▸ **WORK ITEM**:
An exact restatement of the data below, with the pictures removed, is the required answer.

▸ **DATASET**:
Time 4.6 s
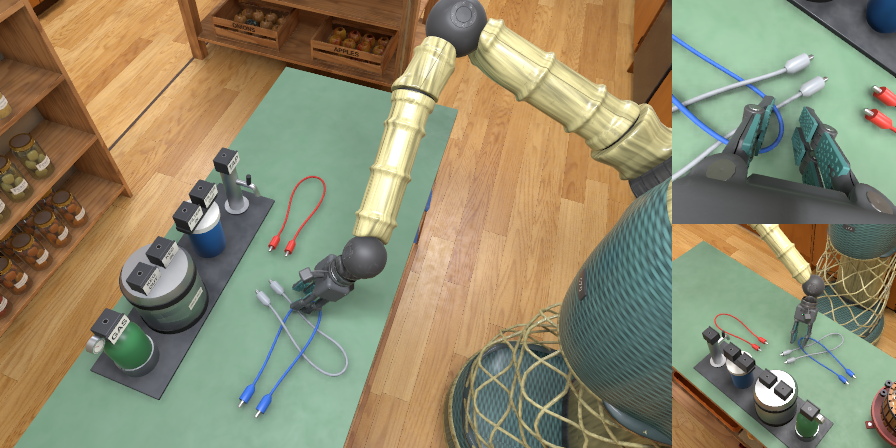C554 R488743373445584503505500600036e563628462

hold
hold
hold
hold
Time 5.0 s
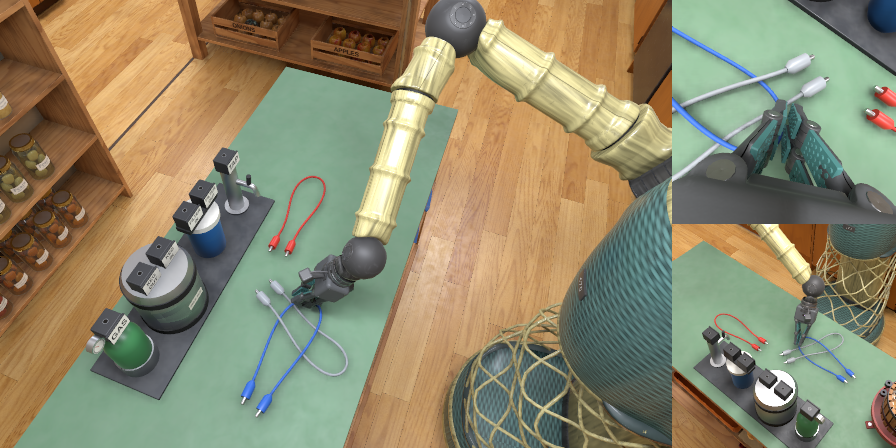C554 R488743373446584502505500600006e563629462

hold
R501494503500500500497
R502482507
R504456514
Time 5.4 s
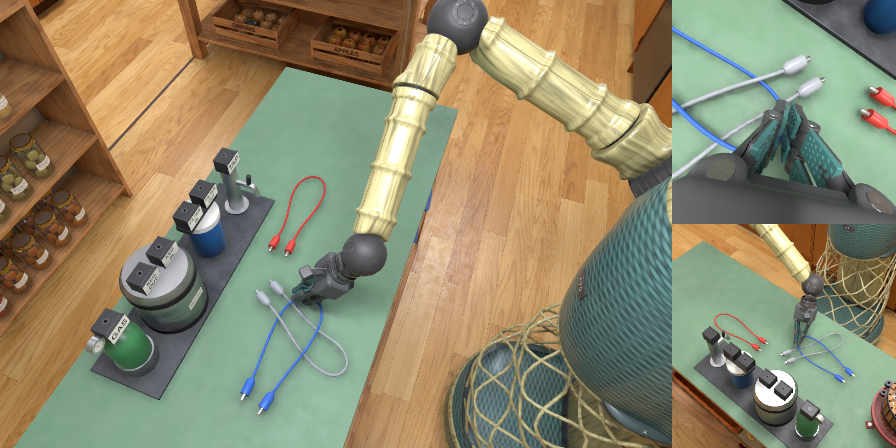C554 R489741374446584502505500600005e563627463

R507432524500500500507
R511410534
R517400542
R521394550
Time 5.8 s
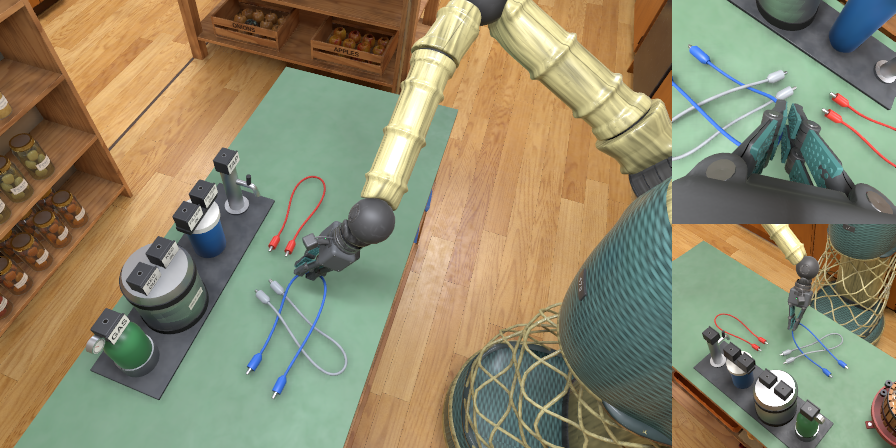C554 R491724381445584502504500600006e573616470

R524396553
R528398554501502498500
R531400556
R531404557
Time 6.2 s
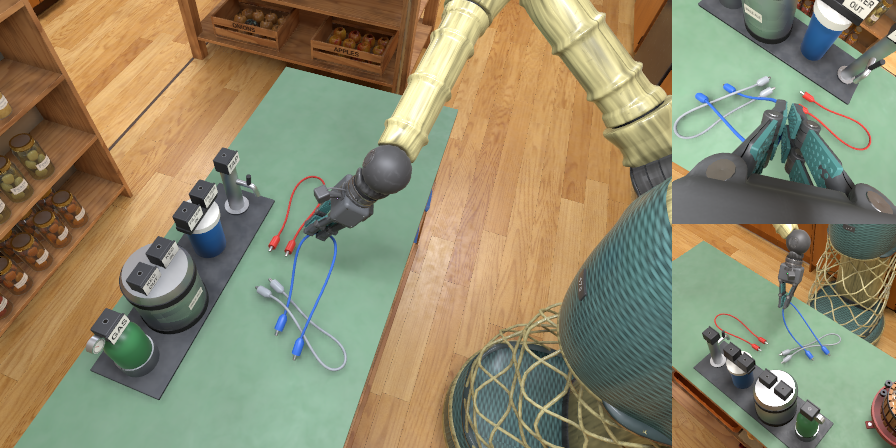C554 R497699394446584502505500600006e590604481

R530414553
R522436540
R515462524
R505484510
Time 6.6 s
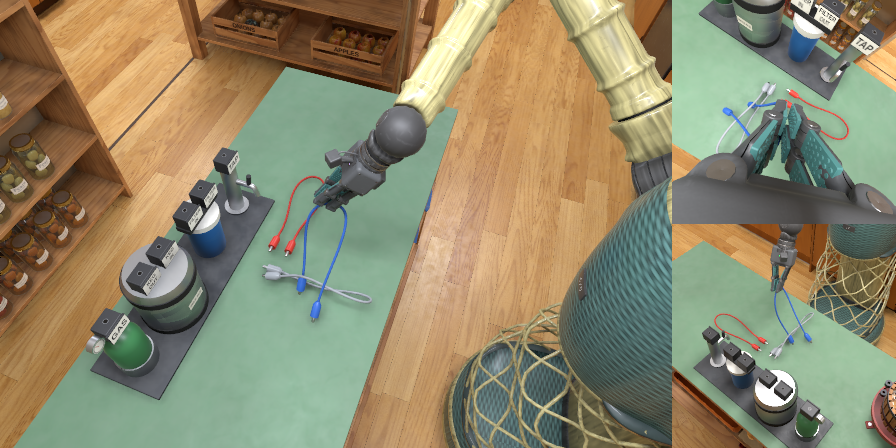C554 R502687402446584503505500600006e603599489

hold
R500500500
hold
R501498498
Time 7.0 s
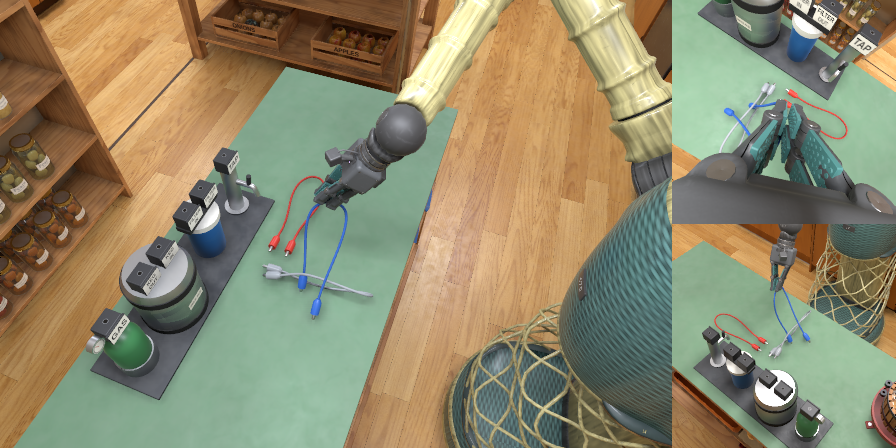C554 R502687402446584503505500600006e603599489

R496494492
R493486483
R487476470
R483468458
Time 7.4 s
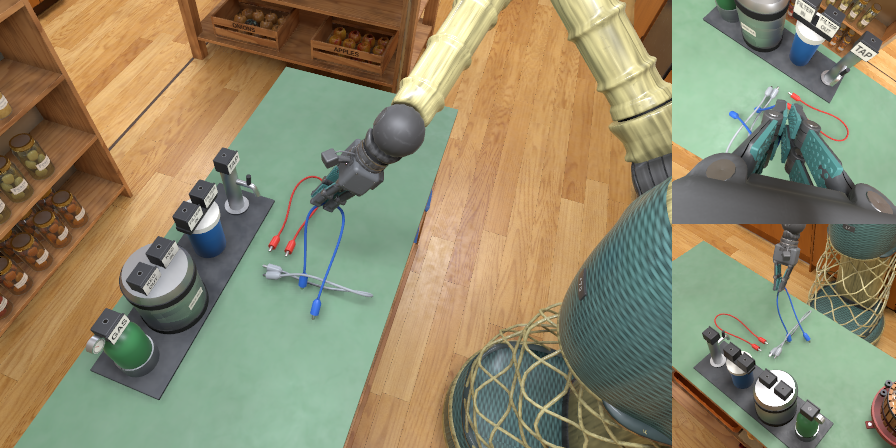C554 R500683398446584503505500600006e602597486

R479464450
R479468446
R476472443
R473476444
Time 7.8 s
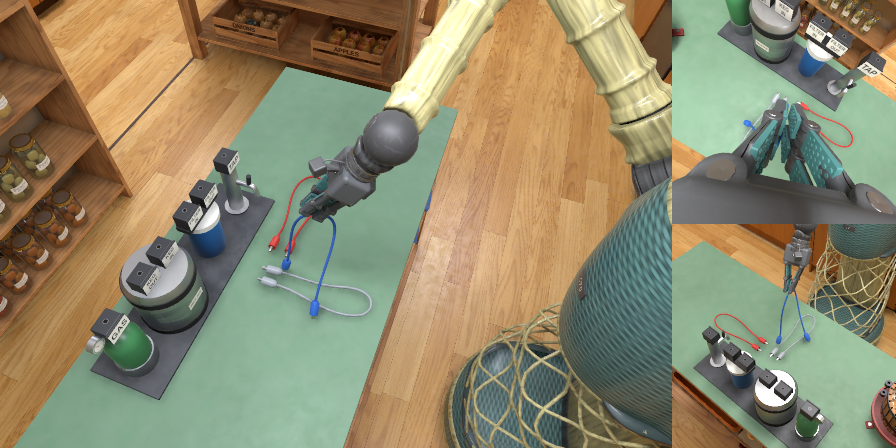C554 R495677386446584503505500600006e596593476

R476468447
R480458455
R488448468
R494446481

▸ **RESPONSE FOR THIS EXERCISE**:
Time 4.6 s
C554 R488743373445584503505500600036e563628462

hold
hold
hold
hold
Time 5.0 s
C554 R488743373446584502505500600006e563629462

hold
R501494503500500500497
R502482507
R504456514
Time 5.4 s
C554 R489741374446584502505500600005e563627463

R507432524500500500507
R511410534
R517400542
R521394550
Time 5.8 s
C554 R491724381445584502504500600006e573616470

R524396553
R528398554501502498500
R531400556
R531404557
Time 6.2 s
C554 R497699394446584502505500600006e590604481

R530414553
R522436540
R515462524
R505484510
Time 6.6 s
C554 R502687402446584503505500600006e603599489

hold
R500500500
hold
R501498498
Time 7.0 s
C554 R502687402446584503505500600006e603599489

R496494492
R493486483
R487476470
R483468458
Time 7.4 s
C554 R500683398446584503505500600006e602597486

R479464450
R479468446
R476472443
R473476444
Time 7.8 s
C554 R495677386446584503505500600006e596593476

R476468447
R480458455
R488448468
R494446481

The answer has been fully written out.